ABSTRACT

The 1996 publication of These “Colored” United States: African American Essays from the 1920s is a welcome addition to the study of the Harlem Renaissance, little magazines, American modernism, and modernity. Edited by Tom Lutz and Susanna Ashton, the book collects and introduces a series of articles, “These ‘Colored’ United States,” that ran from January, 1923 through September, 1926 in The Messenger, one of that era’s most influential little magazines. Perhaps because it was previously uncollected, the series has until now received no scholarly attention-not from historians of the Harlem Renaissance, and not even from the few critics who have written extensively about The Messenger.1 Nevertheless, “ T h e s e ‘Colored’ United States” represents one of the Harlem Renaissance’s most important and sustained readings of national identity, racial geography, and political possibility.
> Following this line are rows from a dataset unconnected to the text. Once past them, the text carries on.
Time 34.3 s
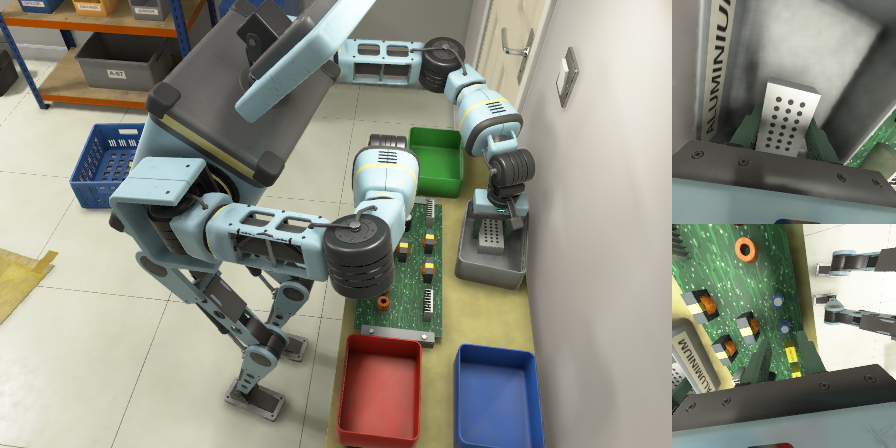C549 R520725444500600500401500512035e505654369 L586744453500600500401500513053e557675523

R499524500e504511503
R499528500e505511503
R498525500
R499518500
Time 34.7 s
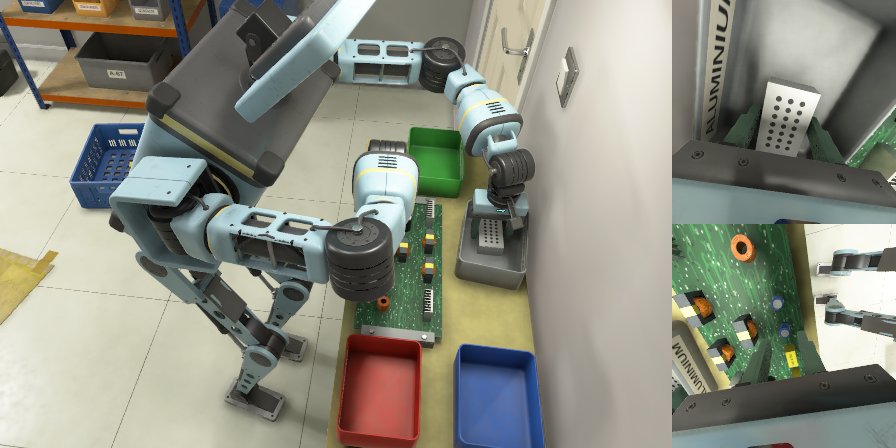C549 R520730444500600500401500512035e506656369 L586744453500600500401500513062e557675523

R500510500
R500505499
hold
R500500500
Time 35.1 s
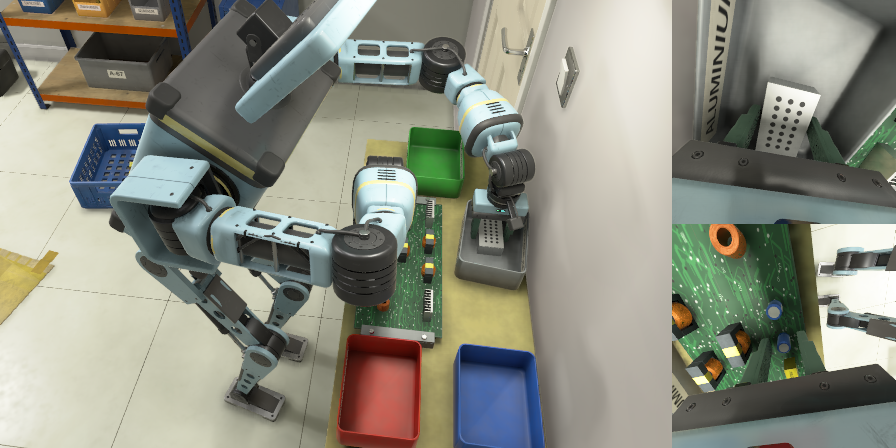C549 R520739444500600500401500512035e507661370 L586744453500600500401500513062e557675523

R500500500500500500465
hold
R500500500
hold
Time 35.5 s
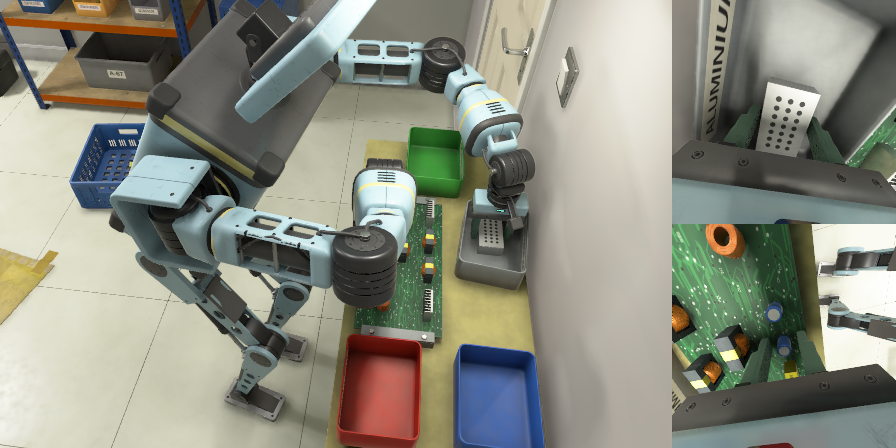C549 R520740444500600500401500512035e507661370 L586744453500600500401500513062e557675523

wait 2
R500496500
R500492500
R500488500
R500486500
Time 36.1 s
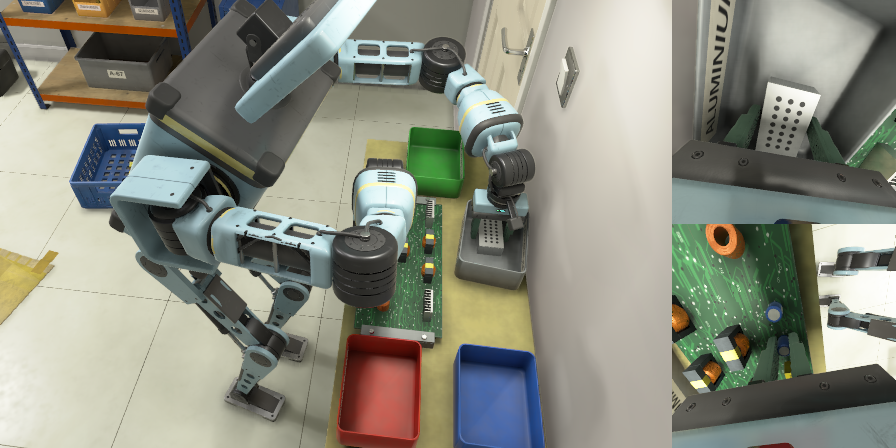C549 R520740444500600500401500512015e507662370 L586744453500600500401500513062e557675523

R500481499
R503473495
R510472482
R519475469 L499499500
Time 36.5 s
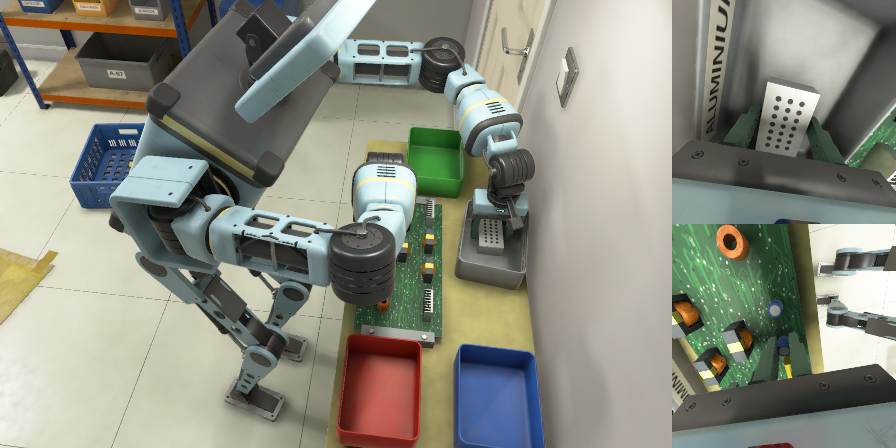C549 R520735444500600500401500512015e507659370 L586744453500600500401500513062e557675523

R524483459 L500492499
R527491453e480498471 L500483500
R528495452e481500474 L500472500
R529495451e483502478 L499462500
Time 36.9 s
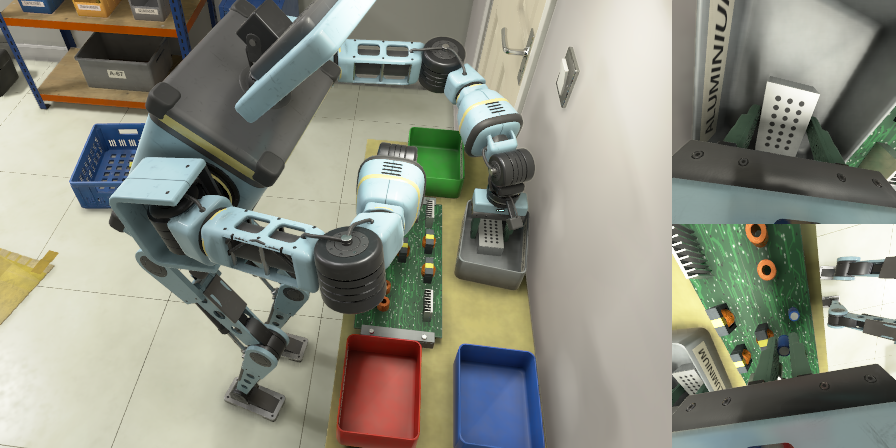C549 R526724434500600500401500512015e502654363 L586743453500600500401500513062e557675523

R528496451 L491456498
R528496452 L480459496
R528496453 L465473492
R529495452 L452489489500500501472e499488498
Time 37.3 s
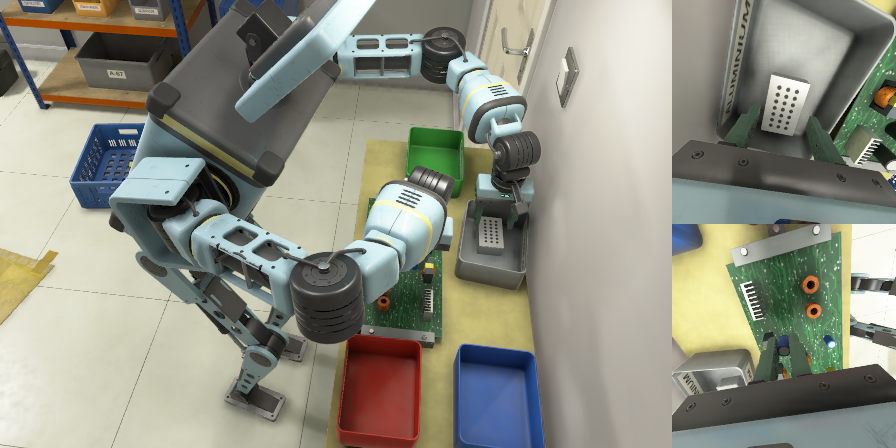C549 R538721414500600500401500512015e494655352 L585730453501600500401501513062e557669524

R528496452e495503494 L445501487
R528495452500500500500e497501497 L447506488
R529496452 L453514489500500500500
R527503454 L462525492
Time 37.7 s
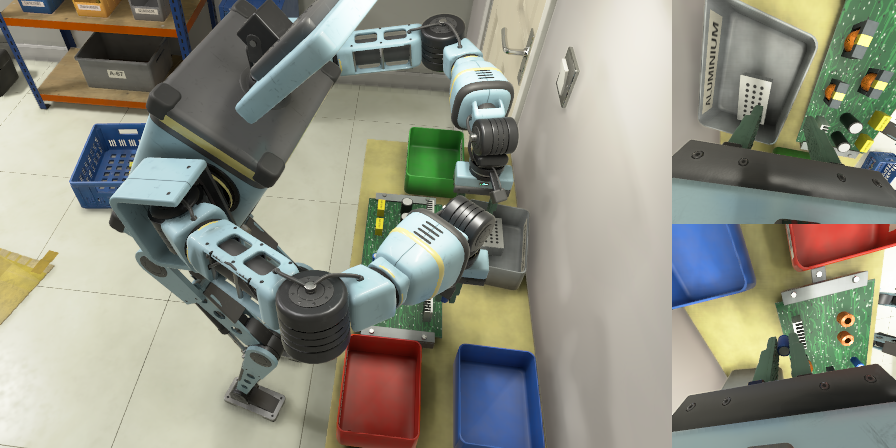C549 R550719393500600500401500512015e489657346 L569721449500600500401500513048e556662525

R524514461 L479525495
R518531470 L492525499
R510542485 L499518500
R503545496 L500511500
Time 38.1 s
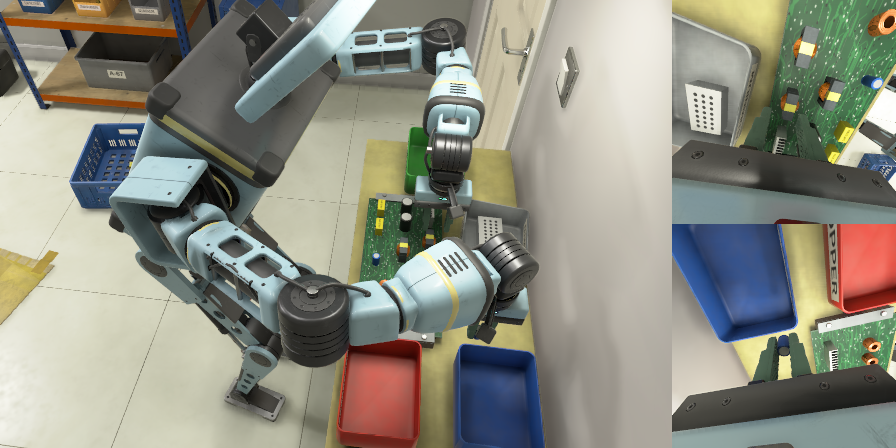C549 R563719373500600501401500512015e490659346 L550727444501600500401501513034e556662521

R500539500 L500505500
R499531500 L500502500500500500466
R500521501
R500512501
The series offers a unique view into the cultural topographies being formulated by one of the most important journals of the 1920s; a historical document of extraordinary expansiveness and reach, “These ‘Colored’ United States” attempts to survey the whole of a nation, to establish its horizon, and to explore the dialectics between individual black experiences and those of a (perhaps putative) national community. Two years prior to Alain Locke’s observation in The New Negro that African Americans were experiencing “ a sudden reorientation of v i e w . . . we have not been watching in the right direction” (4), The Messenger had begun the task of establishing new directions, of asking “where do we fit?”, and of wondering what “ w e ” consist of in “These ‘Colored’ United States.”